Liberal Justice Elena Kagan was joined by conservative justices Samuel Alito, Clarence Thomas and Neil Gorsuch, who would have denied the request.
The Supreme Court order is a loss for Texas. The state argued that its law, HB 20, which prohibits large social media firms from blocking, banning or demoting posts or accounts, does not violate the First Amendment.
Opponents of HB 20, including the tech industry, argued that the legislation infringes on the constitutional rights of tech platforms to make editorial decisions and to be free from government-compelled speech.

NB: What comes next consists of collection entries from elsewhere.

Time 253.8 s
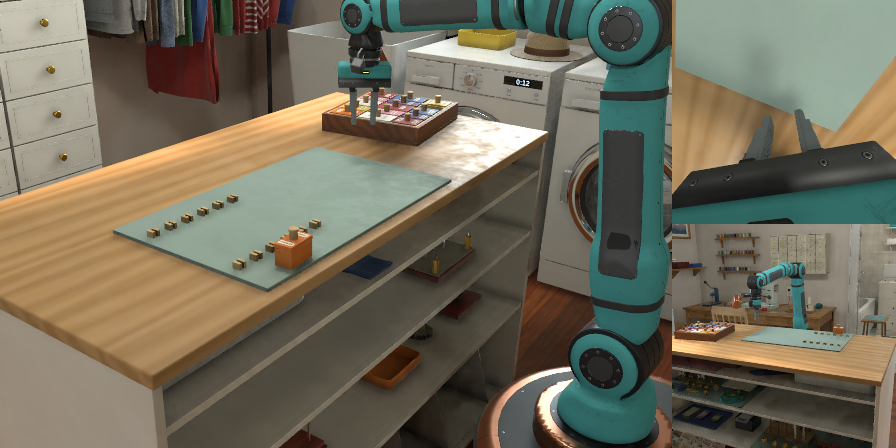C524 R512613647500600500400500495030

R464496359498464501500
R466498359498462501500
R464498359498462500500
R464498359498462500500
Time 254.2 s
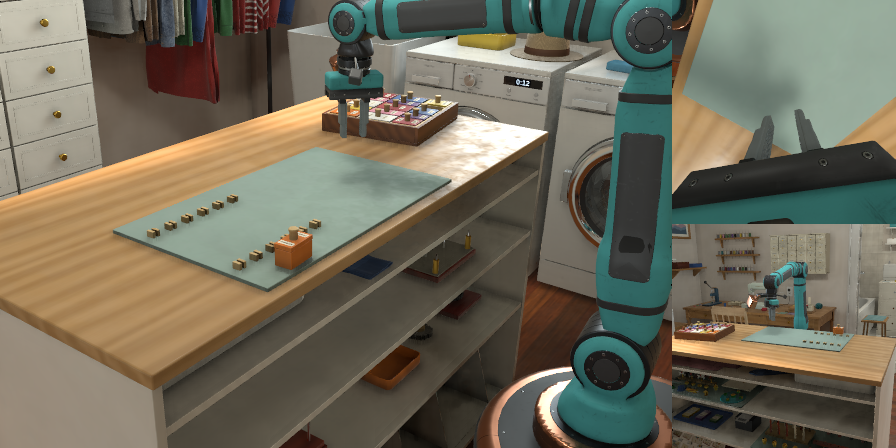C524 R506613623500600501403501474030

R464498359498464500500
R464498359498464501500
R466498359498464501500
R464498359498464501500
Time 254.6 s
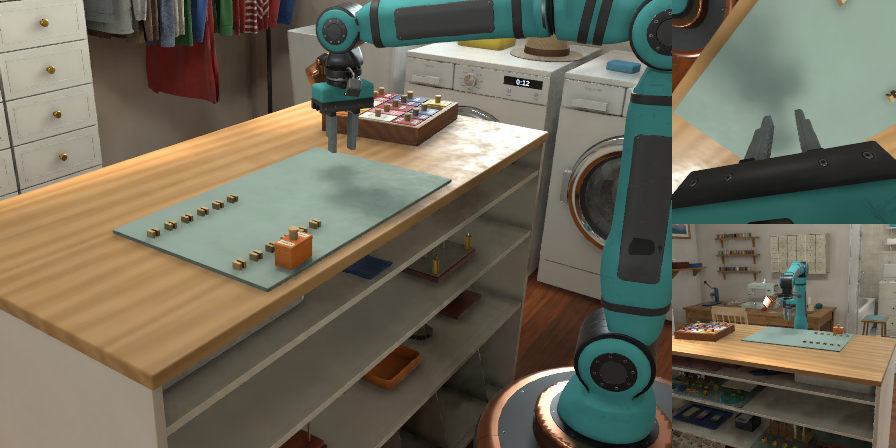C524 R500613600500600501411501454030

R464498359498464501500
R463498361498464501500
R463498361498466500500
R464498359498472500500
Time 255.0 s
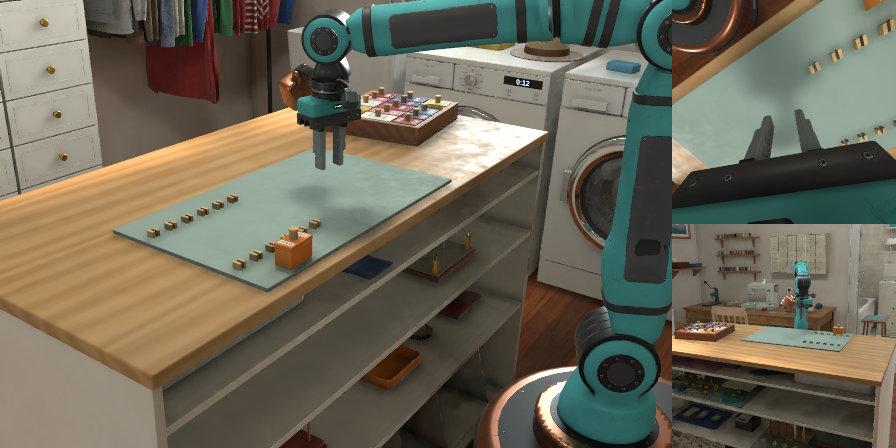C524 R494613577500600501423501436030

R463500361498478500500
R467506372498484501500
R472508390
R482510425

The state argued that HB 20 does not violate the First Amendment because the law seeks to regulate tech platforms’ conduct toward their users, not the companies’ speech, and that it seeks to designate them as “common carriers” akin to railroads and phone companies.
The wider case is viewed as a bellwether for the social media industry and could determine whether tech platforms have to scale back their content moderation in more than just Texas, and to allow a broad range of material that their terms currently prohibit.
In a separate dispute, a different federal appeals court kept on hold most of a similar law out of Florida, creating a circuit split on the issue. Often, the Supreme Court is more likely to wade into a dispute if lower courts are in direct conflict.
The Texas law is being challenged by advocacy groups representing the tech industry.
In court papers, the groups called the law “an unprecedented assault on the editorial discretion of private websites.” They warn it “would compel platforms to disseminate all sorts of objectionable viewpoints—such as Russia’s propaganda claiming that its invasion of Ukraine is justified, ISIS propaganda claiming that extremism is war- ranted, neo-Nazi or KKK screeds denying or supporting the Holocaust, and encouraging children to engage in risky or unhealthy behavior like eating disorders.”
In response, Texas Attorney General Ken Paxton had argued that HB 20 does not infringe on tech platforms’ speech rights.
The legal battle attracted “friend of the court” briefs from interested parties including groups such as the Anti-Defamation League and the NAACP who had urged the Court to block the law, arguing it will “transform social media platforms into online repositories of vile, graphic, harmful, hateful, and fraudulent content, of no utility to the individuals who currently engage in those communities.”
A group of states led by Florida also submitted a Court filing defending Texas’s law. The friend-of-the-court brief, which was authored by a dozen states including Alabama, Arizona, Kentucky and South Carolina, among others, reflects how the legal battle over HB 20 has nationwide ramifications.